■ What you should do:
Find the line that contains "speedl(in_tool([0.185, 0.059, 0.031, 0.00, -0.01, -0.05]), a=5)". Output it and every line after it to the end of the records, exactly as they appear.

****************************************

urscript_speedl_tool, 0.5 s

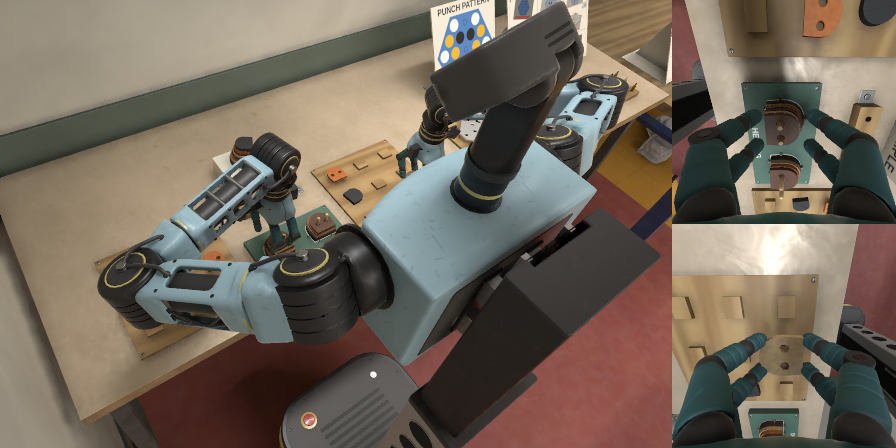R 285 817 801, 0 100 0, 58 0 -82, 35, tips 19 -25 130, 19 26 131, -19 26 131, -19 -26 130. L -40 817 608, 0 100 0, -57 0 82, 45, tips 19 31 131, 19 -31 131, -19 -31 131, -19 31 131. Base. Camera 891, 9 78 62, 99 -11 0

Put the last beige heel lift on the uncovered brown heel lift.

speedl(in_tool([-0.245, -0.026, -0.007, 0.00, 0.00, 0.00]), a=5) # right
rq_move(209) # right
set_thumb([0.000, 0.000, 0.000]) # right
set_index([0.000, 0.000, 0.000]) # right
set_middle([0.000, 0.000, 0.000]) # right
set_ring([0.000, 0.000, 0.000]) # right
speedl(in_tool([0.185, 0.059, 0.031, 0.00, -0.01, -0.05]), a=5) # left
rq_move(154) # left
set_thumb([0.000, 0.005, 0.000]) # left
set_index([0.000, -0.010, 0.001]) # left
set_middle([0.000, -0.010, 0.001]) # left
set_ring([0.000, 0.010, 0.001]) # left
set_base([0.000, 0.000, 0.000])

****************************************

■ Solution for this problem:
speedl(in_tool([0.185, 0.059, 0.031, 0.00, -0.01, -0.05]), a=5) # left
rq_move(154) # left
set_thumb([0.000, 0.005, 0.000]) # left
set_index([0.000, -0.010, 0.001]) # left
set_middle([0.000, -0.010, 0.001]) # left
set_ring([0.000, 0.010, 0.001]) # left
set_base([0.000, 0.000, 0.000])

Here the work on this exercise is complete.